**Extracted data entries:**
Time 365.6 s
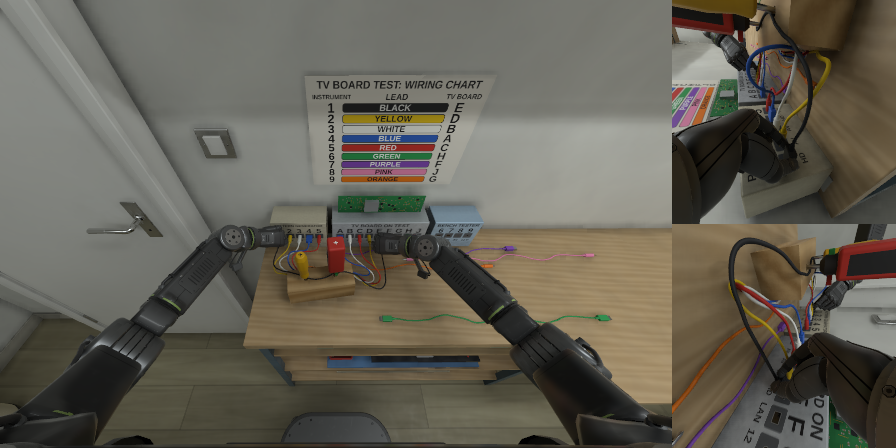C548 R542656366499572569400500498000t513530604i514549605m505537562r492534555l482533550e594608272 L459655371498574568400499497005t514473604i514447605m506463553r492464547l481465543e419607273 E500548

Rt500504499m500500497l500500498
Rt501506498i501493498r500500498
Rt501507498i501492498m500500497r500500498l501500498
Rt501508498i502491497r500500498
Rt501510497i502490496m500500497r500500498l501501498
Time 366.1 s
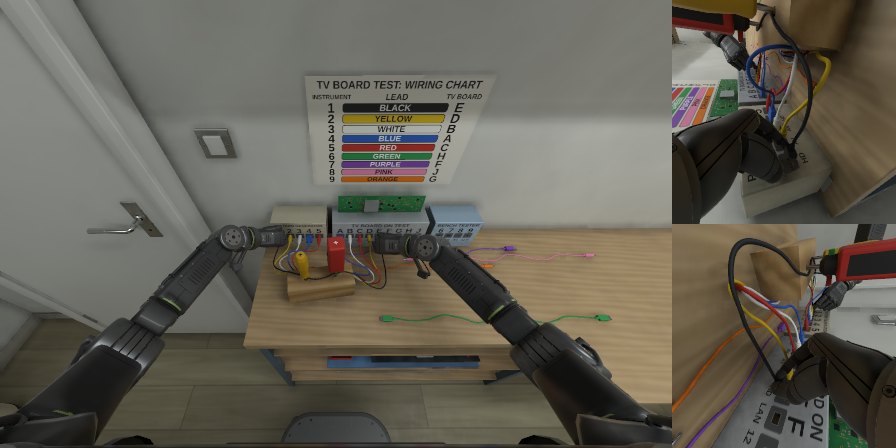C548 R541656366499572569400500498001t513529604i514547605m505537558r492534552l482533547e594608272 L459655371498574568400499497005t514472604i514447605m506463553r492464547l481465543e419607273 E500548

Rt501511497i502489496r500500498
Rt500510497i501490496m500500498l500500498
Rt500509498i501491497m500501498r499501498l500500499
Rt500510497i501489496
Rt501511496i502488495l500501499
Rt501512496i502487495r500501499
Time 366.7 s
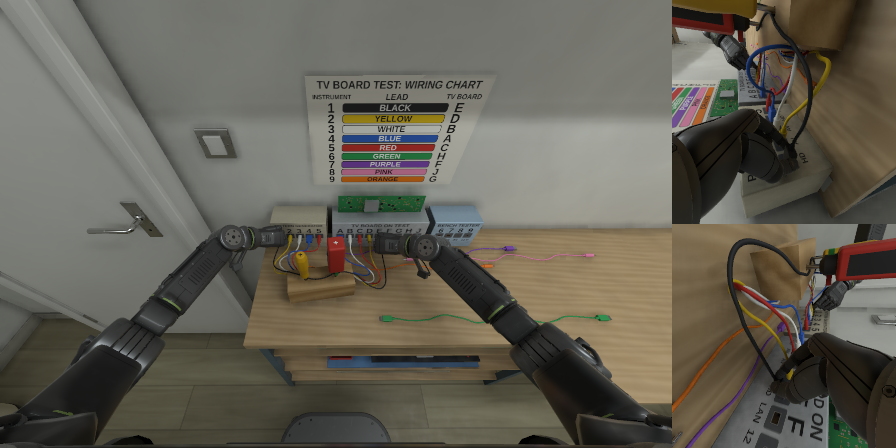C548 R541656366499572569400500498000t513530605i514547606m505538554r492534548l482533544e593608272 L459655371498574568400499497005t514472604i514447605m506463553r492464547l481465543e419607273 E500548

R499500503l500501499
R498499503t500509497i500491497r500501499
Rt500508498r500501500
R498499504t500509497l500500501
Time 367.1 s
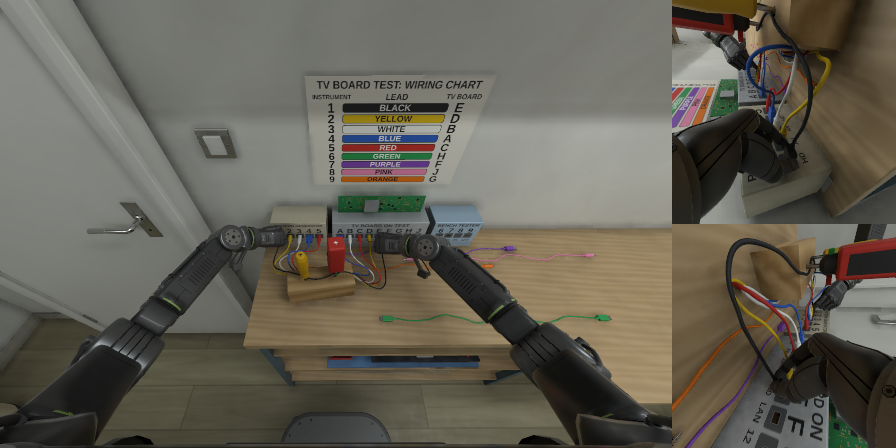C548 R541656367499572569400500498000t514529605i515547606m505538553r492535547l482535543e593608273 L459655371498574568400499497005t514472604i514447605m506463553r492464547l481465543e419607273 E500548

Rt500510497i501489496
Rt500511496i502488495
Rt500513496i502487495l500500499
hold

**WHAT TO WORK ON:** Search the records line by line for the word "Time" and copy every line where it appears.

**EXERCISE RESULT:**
Time 365.6 s
Time 366.1 s
Time 366.7 s
Time 367.1 s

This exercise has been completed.